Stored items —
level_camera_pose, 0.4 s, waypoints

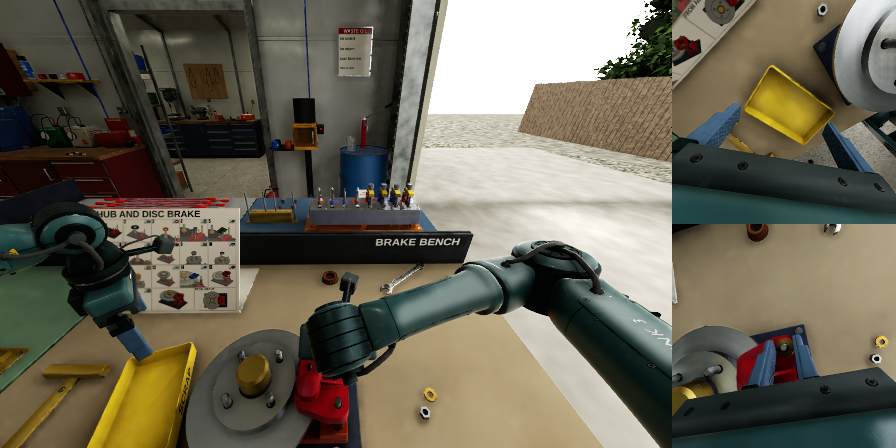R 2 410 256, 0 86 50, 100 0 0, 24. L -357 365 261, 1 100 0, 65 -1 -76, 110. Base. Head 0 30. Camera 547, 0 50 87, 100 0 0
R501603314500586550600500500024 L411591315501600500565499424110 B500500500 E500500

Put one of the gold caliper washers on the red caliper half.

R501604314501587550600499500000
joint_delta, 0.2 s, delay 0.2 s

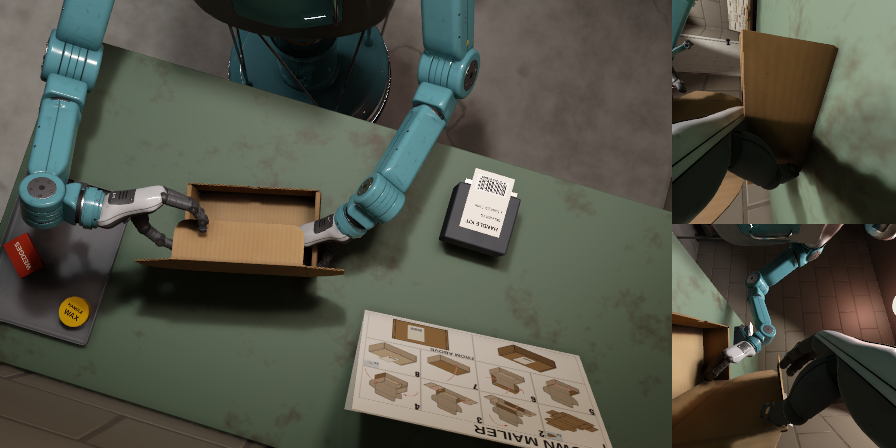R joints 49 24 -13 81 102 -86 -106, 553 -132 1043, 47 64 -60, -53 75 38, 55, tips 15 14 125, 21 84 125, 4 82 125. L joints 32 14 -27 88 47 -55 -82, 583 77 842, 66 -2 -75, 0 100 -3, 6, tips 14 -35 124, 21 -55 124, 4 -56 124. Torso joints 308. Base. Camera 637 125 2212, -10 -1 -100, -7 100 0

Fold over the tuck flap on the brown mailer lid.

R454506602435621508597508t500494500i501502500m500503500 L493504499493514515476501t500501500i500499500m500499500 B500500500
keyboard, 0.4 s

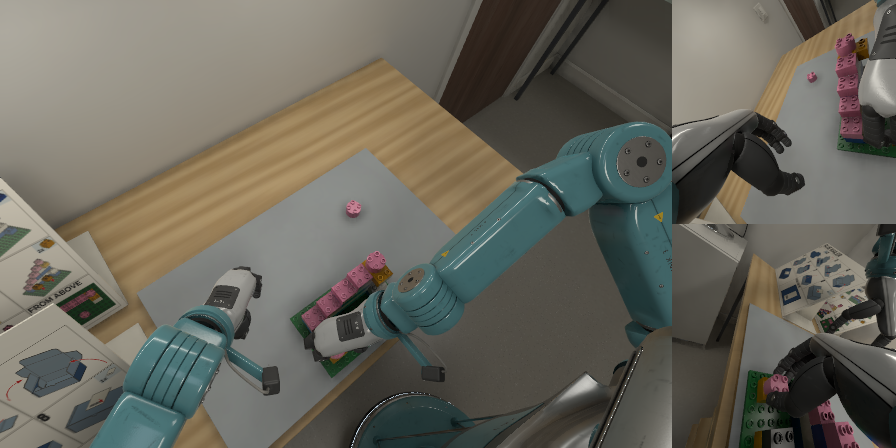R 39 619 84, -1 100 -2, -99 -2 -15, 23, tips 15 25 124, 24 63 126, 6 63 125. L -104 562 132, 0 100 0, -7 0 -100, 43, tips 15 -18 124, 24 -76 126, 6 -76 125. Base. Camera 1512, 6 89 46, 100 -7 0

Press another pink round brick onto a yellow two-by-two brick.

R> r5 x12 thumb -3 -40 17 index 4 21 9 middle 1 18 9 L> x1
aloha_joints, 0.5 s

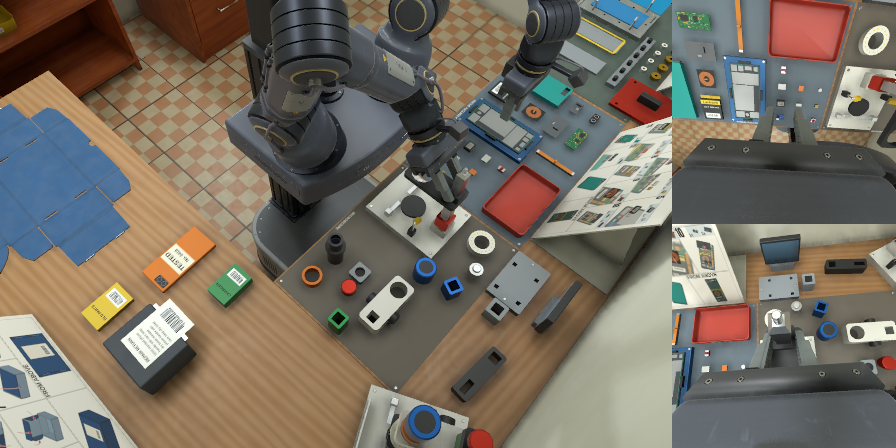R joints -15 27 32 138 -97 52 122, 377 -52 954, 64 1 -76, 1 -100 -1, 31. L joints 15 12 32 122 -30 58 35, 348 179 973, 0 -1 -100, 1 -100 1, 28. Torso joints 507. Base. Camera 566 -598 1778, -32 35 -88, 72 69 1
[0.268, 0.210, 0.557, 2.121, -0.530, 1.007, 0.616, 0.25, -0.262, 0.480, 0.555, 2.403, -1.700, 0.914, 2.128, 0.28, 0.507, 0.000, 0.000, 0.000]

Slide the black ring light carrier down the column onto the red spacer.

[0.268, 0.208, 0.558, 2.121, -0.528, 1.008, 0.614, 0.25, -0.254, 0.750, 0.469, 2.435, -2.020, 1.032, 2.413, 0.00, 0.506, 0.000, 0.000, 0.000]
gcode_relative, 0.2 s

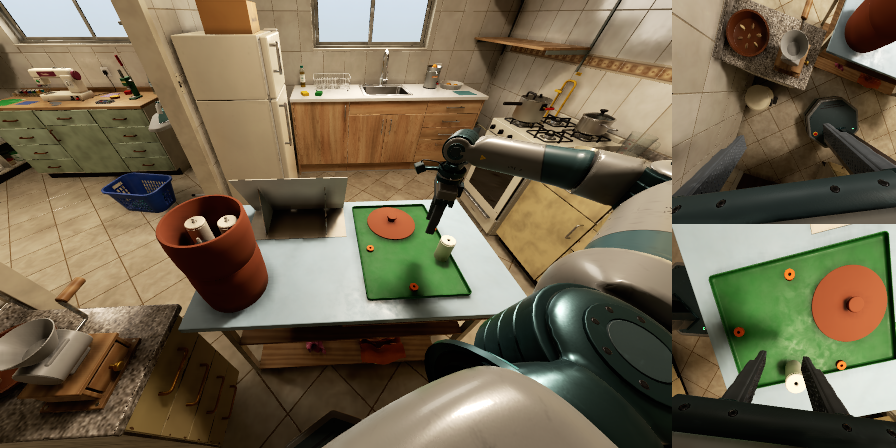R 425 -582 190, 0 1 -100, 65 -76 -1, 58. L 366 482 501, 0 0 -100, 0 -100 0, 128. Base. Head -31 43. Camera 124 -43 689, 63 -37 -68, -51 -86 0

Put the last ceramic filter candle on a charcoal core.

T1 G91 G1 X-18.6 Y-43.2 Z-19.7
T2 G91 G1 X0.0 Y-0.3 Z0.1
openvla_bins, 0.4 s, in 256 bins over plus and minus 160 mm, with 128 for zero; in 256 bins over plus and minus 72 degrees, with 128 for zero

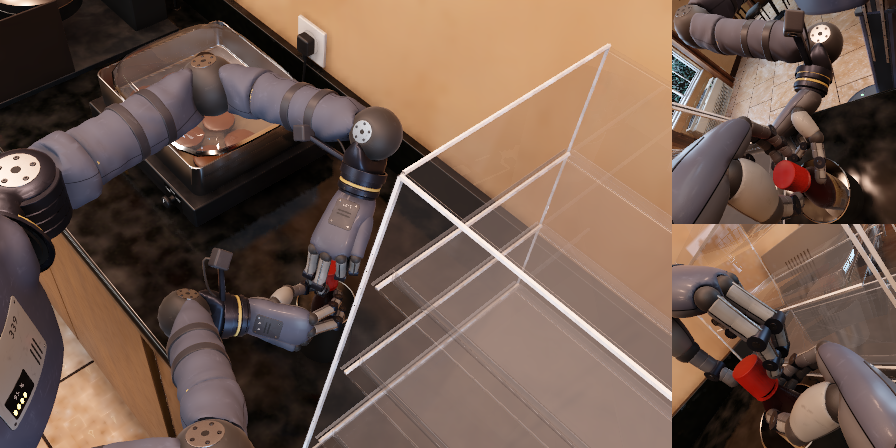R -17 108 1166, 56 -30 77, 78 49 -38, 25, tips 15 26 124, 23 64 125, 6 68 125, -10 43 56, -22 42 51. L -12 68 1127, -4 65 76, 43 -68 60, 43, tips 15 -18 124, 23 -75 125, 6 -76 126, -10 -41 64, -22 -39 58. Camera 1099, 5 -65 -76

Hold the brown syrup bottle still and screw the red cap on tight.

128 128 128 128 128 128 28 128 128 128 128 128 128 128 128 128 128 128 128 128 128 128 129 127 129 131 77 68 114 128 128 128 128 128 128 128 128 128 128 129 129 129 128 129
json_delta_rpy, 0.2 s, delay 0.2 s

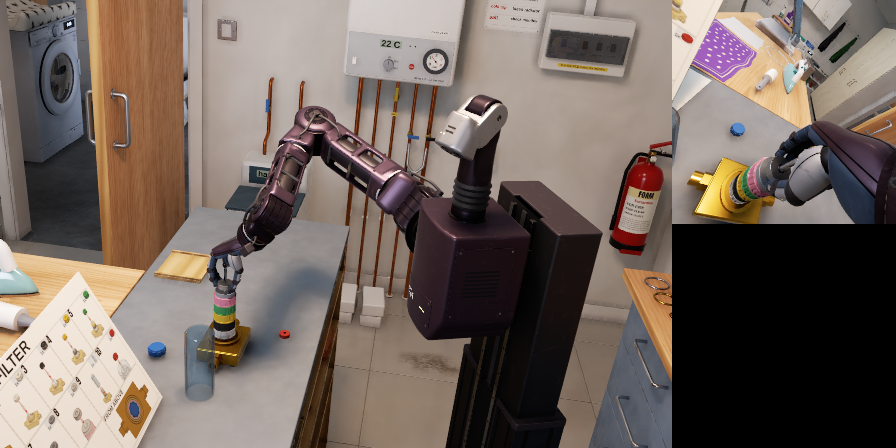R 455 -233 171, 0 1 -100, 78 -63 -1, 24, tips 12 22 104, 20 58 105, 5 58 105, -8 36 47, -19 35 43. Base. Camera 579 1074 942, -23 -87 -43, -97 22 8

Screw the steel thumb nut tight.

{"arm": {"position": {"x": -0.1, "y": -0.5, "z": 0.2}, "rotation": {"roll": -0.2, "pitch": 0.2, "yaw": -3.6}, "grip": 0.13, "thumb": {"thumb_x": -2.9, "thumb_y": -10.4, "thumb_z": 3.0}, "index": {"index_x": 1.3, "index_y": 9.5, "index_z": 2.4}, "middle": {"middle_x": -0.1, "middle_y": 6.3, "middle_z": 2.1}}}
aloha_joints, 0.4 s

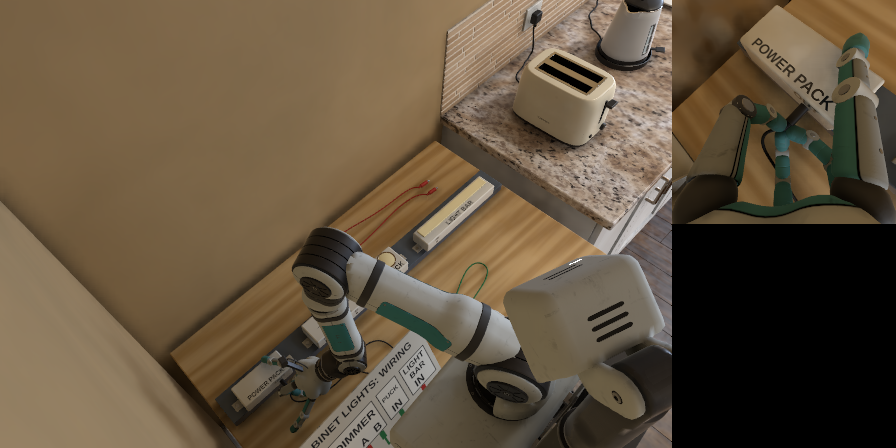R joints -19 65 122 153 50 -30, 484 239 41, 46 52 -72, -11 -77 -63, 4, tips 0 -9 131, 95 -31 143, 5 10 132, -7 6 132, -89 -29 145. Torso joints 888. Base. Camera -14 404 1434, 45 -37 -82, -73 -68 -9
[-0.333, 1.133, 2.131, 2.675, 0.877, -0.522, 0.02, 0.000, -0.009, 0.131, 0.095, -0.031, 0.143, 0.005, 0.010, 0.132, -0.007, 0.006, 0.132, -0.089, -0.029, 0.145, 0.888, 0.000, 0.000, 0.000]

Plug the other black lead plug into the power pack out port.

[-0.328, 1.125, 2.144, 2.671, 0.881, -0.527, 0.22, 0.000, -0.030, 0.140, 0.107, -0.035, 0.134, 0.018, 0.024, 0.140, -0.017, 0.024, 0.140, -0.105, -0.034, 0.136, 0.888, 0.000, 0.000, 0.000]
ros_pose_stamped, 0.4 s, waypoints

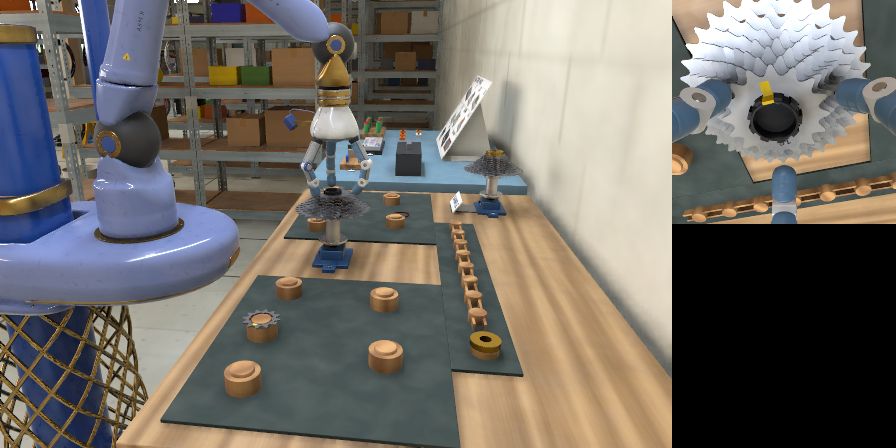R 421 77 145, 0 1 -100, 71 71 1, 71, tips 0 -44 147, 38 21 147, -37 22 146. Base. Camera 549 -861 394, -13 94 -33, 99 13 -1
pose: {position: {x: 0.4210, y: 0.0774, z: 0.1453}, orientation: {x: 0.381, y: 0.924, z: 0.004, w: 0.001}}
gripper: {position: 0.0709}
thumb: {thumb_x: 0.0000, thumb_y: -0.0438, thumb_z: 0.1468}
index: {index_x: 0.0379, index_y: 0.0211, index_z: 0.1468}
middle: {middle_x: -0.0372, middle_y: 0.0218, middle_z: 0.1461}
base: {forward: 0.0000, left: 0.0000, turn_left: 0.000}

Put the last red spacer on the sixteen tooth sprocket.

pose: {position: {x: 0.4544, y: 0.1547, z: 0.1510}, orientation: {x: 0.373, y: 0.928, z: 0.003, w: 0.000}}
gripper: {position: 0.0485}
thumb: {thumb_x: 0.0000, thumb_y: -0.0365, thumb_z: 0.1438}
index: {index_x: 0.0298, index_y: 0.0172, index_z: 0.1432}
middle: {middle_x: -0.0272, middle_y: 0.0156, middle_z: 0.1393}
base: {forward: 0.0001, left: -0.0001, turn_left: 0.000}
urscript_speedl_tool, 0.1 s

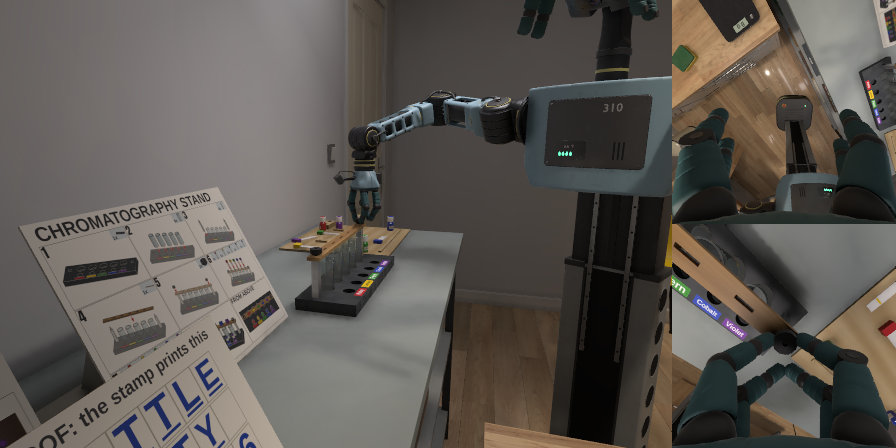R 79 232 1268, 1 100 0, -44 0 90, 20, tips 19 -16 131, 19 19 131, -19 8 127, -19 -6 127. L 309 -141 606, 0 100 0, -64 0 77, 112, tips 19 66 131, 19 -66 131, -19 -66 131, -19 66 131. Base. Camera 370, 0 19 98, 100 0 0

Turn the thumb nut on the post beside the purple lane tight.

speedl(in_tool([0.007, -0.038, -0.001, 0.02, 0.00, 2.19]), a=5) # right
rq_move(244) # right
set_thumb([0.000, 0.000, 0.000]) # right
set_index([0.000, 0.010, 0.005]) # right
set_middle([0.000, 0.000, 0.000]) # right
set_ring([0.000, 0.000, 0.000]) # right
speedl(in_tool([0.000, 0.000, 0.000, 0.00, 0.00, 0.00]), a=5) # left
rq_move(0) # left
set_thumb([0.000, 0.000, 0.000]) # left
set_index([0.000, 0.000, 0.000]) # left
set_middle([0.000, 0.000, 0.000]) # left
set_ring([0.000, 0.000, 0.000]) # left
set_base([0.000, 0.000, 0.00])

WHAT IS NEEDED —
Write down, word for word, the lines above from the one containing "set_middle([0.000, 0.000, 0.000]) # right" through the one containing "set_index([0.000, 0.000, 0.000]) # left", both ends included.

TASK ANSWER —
set_middle([0.000, 0.000, 0.000]) # right
set_ring([0.000, 0.000, 0.000]) # right
speedl(in_tool([0.000, 0.000, 0.000, 0.00, 0.00, 0.00]), a=5) # left
rq_move(0) # left
set_thumb([0.000, 0.000, 0.000]) # left
set_index([0.000, 0.000, 0.000]) # left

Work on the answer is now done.